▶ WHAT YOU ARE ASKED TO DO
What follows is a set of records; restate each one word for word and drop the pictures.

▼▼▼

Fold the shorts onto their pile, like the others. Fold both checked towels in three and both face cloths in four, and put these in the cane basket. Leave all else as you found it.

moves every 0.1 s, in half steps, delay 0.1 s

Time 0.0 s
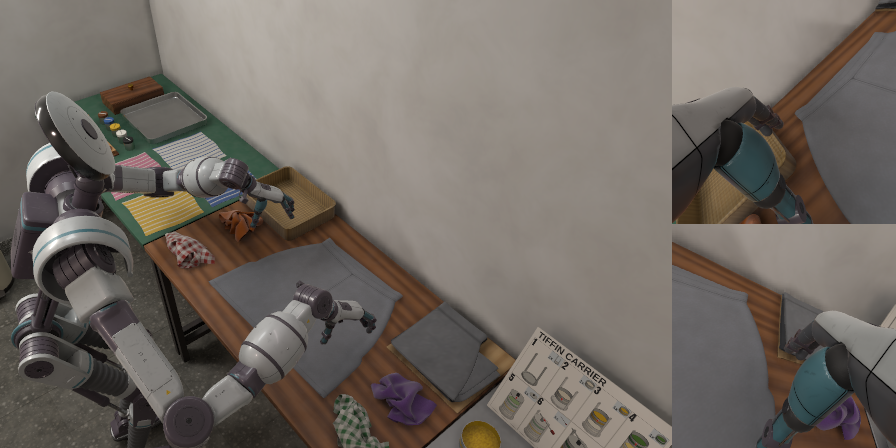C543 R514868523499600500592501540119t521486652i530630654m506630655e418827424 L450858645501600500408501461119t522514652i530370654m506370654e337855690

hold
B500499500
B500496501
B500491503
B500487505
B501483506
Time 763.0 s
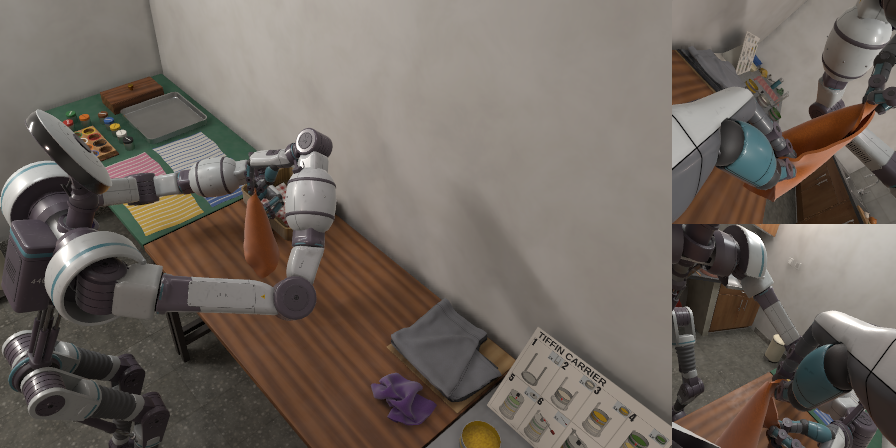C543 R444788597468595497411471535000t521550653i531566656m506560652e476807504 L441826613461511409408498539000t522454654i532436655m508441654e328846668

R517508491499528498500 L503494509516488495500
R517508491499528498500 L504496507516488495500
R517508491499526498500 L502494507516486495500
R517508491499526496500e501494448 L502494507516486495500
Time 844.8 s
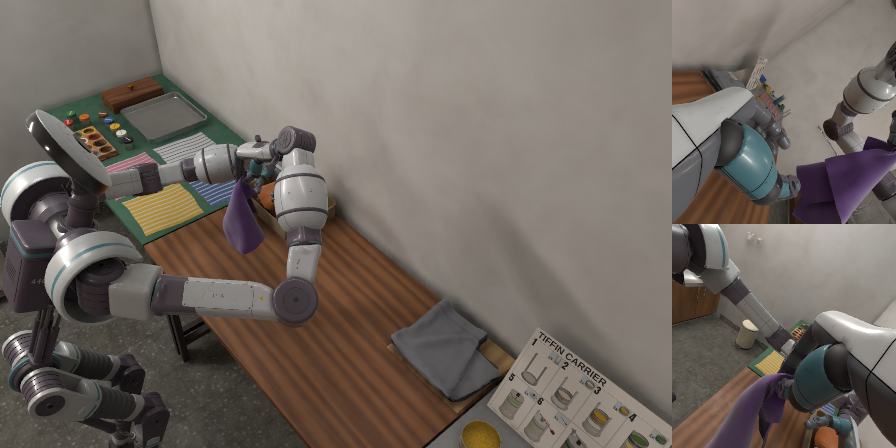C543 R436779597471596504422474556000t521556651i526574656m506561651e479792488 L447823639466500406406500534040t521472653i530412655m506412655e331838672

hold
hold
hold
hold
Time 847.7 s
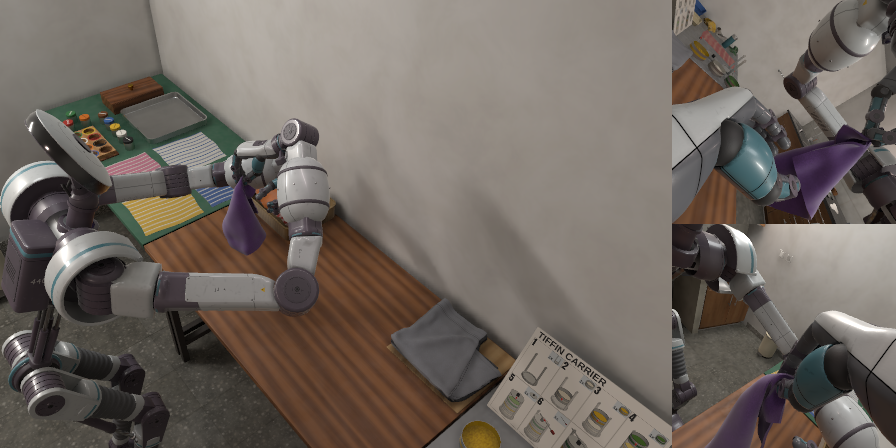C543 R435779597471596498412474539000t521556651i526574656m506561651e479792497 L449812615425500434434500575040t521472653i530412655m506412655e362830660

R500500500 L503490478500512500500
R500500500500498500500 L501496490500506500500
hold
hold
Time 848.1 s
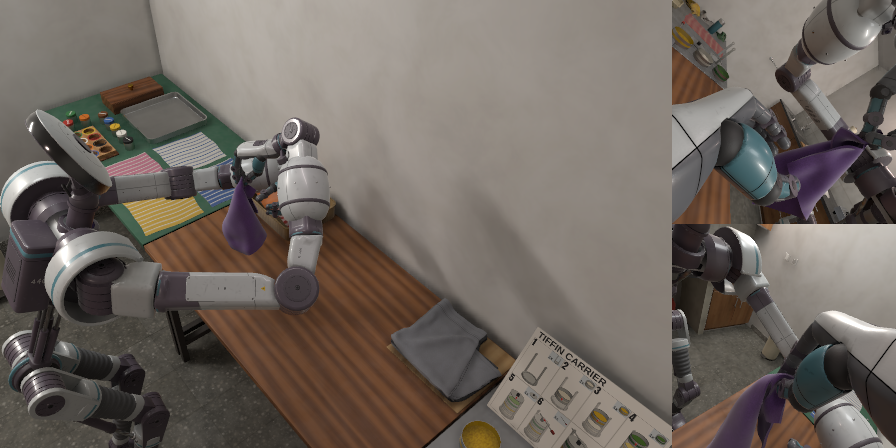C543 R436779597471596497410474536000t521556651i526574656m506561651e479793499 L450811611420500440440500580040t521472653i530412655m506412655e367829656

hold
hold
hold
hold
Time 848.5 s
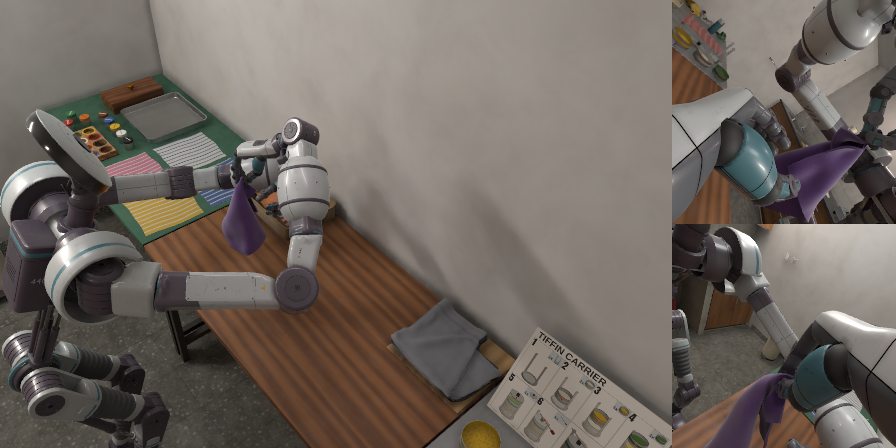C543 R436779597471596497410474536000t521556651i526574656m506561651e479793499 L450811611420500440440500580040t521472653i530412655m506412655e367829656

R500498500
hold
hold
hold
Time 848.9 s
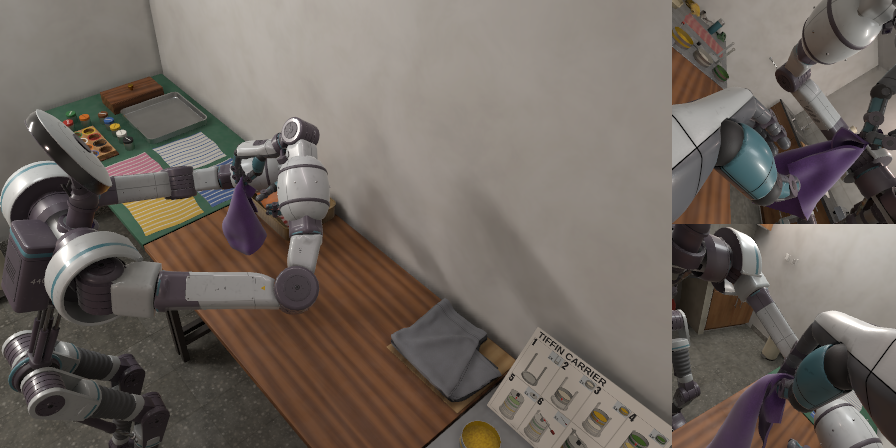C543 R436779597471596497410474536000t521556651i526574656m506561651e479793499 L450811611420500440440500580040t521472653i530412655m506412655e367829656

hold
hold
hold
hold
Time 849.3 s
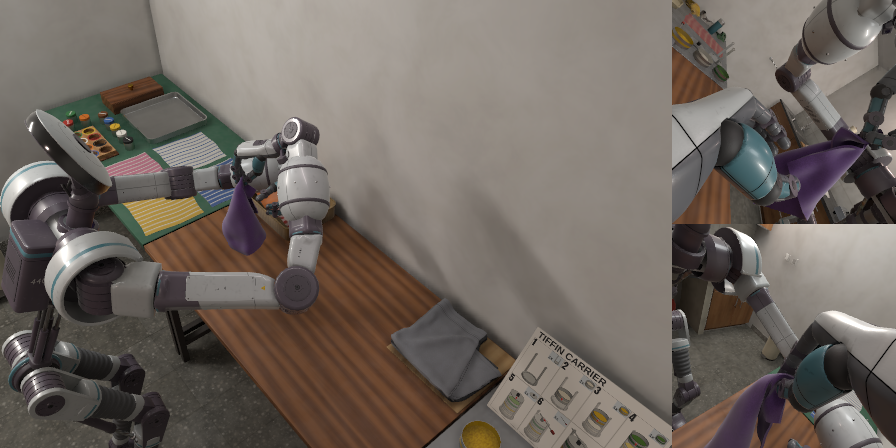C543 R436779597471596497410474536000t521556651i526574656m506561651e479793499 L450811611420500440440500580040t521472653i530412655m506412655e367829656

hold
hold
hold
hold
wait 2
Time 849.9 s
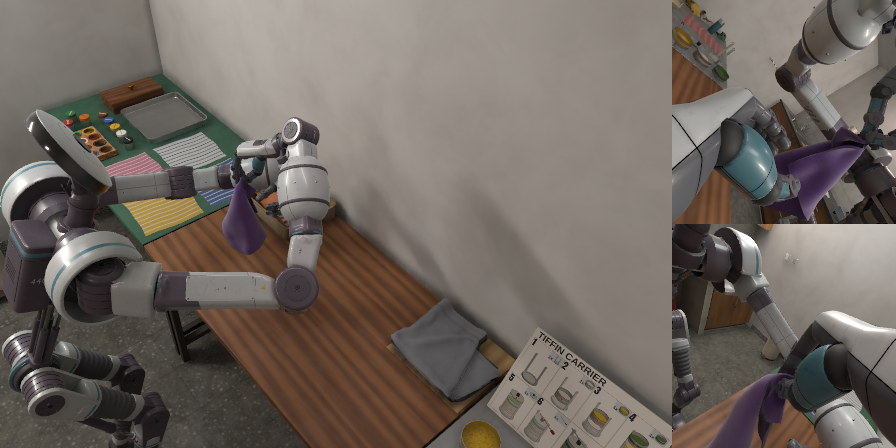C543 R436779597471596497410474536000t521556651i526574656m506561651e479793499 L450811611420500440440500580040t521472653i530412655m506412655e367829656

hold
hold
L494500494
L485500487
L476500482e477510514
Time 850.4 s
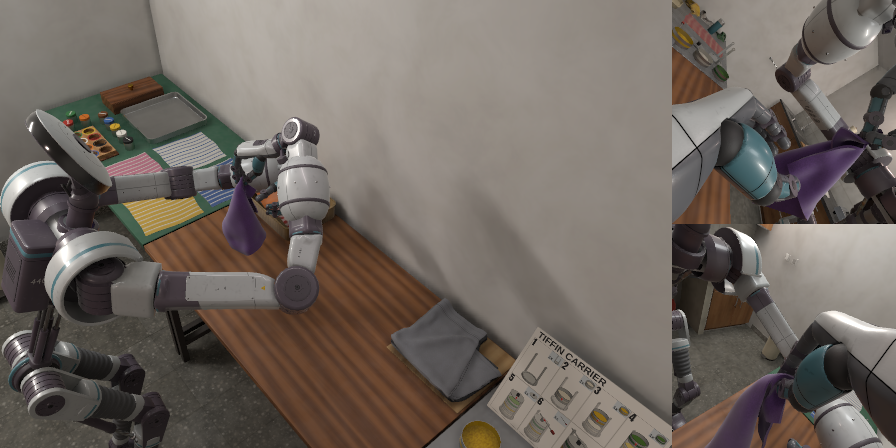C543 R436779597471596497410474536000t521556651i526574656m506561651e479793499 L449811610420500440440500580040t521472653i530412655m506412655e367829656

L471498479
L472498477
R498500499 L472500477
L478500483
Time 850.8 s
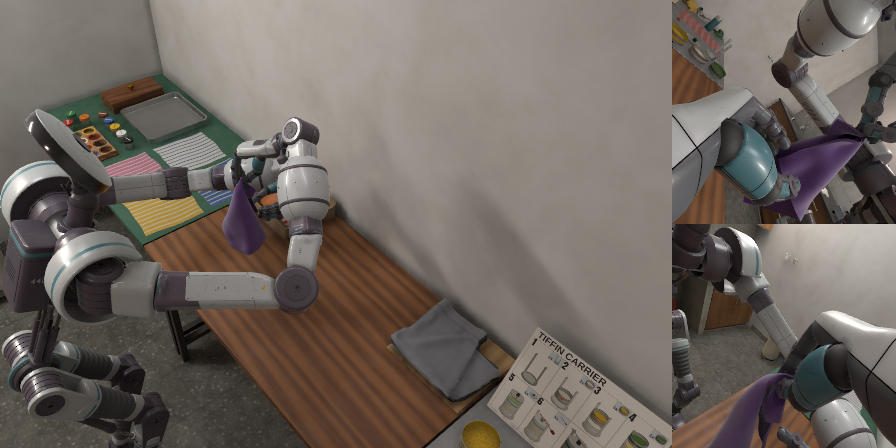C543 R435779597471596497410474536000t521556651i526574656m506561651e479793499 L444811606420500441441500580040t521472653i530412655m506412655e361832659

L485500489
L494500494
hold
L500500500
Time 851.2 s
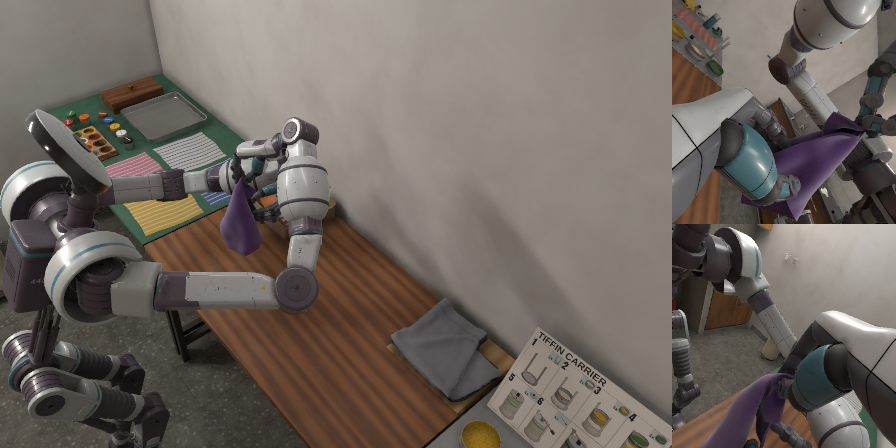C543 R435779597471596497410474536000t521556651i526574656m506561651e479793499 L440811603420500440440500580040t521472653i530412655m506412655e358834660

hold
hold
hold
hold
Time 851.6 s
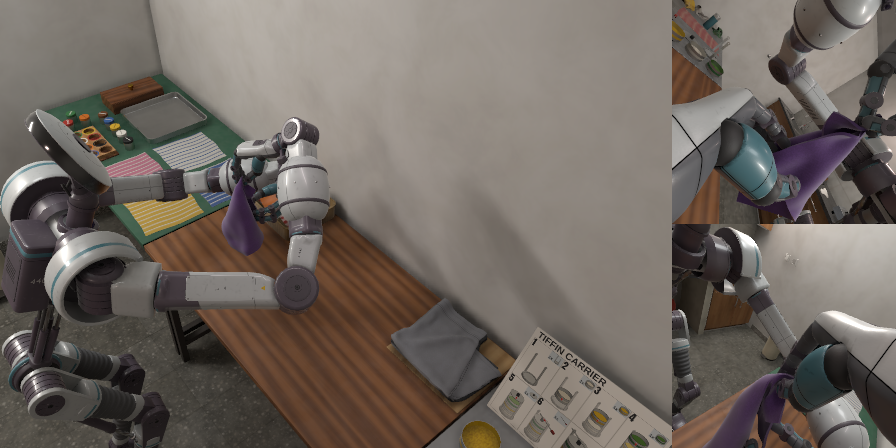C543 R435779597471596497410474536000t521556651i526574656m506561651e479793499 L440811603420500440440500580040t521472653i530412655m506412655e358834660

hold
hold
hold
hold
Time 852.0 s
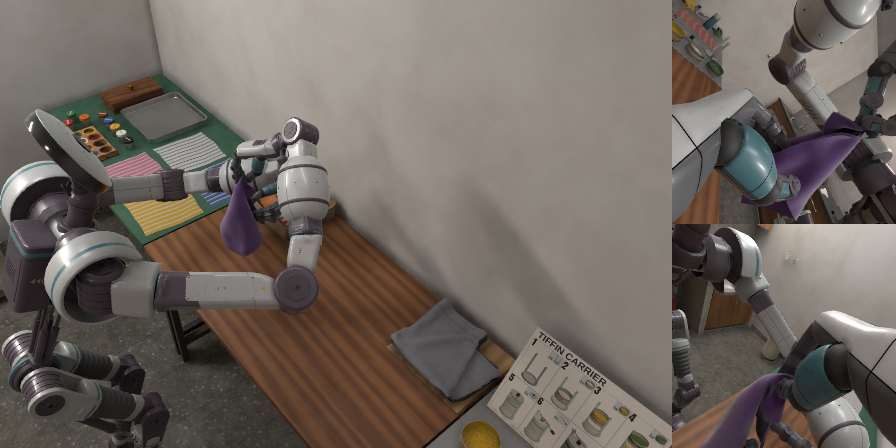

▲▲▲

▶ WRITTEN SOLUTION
Fold the shorts onto their pile, like the others. Fold both checked towels in three and both face cloths in four, and put these in the cane basket. Leave all else as you found it.

moves every 0.1 s, in half steps, delay 0.1 s

Time 0.0 s
C543 R514868523499600500592501540119t521486652i530630654m506630655e418827424 L450858645501600500408501461119t522514652i530370654m506370654e337855690

hold
B500499500
B500496501
B500491503
B500487505
B501483506
Time 763.0 s
C543 R444788597468595497411471535000t521550653i531566656m506560652e476807504 L441826613461511409408498539000t522454654i532436655m508441654e328846668

R517508491499528498500 L503494509516488495500
R517508491499528498500 L504496507516488495500
R517508491499526498500 L502494507516486495500
R517508491499526496500e501494448 L502494507516486495500
Time 844.8 s
C543 R436779597471596504422474556000t521556651i526574656m506561651e479792488 L447823639466500406406500534040t521472653i530412655m506412655e331838672

hold
hold
hold
hold
Time 847.7 s
C543 R435779597471596498412474539000t521556651i526574656m506561651e479792497 L449812615425500434434500575040t521472653i530412655m506412655e362830660

R500500500 L503490478500512500500
R500500500500498500500 L501496490500506500500
hold
hold
Time 848.1 s
C543 R436779597471596497410474536000t521556651i526574656m506561651e479793499 L450811611420500440440500580040t521472653i530412655m506412655e367829656

hold
hold
hold
hold
Time 848.5 s
C543 R436779597471596497410474536000t521556651i526574656m506561651e479793499 L450811611420500440440500580040t521472653i530412655m506412655e367829656

R500498500
hold
hold
hold
Time 848.9 s
C543 R436779597471596497410474536000t521556651i526574656m506561651e479793499 L450811611420500440440500580040t521472653i530412655m506412655e367829656

hold
hold
hold
hold
Time 849.3 s
C543 R436779597471596497410474536000t521556651i526574656m506561651e479793499 L450811611420500440440500580040t521472653i530412655m506412655e367829656

hold
hold
hold
hold
wait 2
Time 849.9 s
C543 R436779597471596497410474536000t521556651i526574656m506561651e479793499 L450811611420500440440500580040t521472653i530412655m506412655e367829656

hold
hold
L494500494
L485500487
L476500482e477510514
Time 850.4 s
C543 R436779597471596497410474536000t521556651i526574656m506561651e479793499 L449811610420500440440500580040t521472653i530412655m506412655e367829656

L471498479
L472498477
R498500499 L472500477
L478500483
Time 850.8 s
C543 R435779597471596497410474536000t521556651i526574656m506561651e479793499 L444811606420500441441500580040t521472653i530412655m506412655e361832659

L485500489
L494500494
hold
L500500500
Time 851.2 s
C543 R435779597471596497410474536000t521556651i526574656m506561651e479793499 L440811603420500440440500580040t521472653i530412655m506412655e358834660

hold
hold
hold
hold
Time 851.6 s
C543 R435779597471596497410474536000t521556651i526574656m506561651e479793499 L440811603420500440440500580040t521472653i530412655m506412655e358834660

hold
hold
hold
hold
Time 852.0 s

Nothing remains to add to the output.